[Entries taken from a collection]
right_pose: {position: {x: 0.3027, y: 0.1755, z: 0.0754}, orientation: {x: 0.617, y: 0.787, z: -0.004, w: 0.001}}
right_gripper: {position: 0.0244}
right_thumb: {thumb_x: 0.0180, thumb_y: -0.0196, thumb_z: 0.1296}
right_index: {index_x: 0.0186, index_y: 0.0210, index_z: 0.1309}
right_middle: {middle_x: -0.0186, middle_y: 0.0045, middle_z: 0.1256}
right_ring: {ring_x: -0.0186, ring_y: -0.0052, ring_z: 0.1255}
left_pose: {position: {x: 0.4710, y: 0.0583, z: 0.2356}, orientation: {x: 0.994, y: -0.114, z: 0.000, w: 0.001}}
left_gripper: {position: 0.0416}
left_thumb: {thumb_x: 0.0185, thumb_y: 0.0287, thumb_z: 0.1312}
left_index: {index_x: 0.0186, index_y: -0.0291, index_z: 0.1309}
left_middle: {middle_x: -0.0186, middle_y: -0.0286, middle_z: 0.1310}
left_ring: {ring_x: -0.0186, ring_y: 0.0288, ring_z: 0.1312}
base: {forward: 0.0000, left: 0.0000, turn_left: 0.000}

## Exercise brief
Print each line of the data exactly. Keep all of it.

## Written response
right_pose: {position: {x: 0.3027, y: 0.1755, z: 0.0754}, orientation: {x: 0.617, y: 0.787, z: -0.004, w: 0.001}}
right_gripper: {position: 0.0244}
right_thumb: {thumb_x: 0.0180, thumb_y: -0.0196, thumb_z: 0.1296}
right_index: {index_x: 0.0186, index_y: 0.0210, index_z: 0.1309}
right_middle: {middle_x: -0.0186, middle_y: 0.0045, middle_z: 0.1256}
right_ring: {ring_x: -0.0186, ring_y: -0.0052, ring_z: 0.1255}
left_pose: {position: {x: 0.4710, y: 0.0583, z: 0.2356}, orientation: {x: 0.994, y: -0.114, z: 0.000, w: 0.001}}
left_gripper: {position: 0.0416}
left_thumb: {thumb_x: 0.0185, thumb_y: 0.0287, thumb_z: 0.1312}
left_index: {index_x: 0.0186, index_y: -0.0291, index_z: 0.1309}
left_middle: {middle_x: -0.0186, middle_y: -0.0286, middle_z: 0.1310}
left_ring: {ring_x: -0.0186, ring_y: 0.0288, ring_z: 0.1312}
base: {forward: 0.0000, left: 0.0000, turn_left: 0.000}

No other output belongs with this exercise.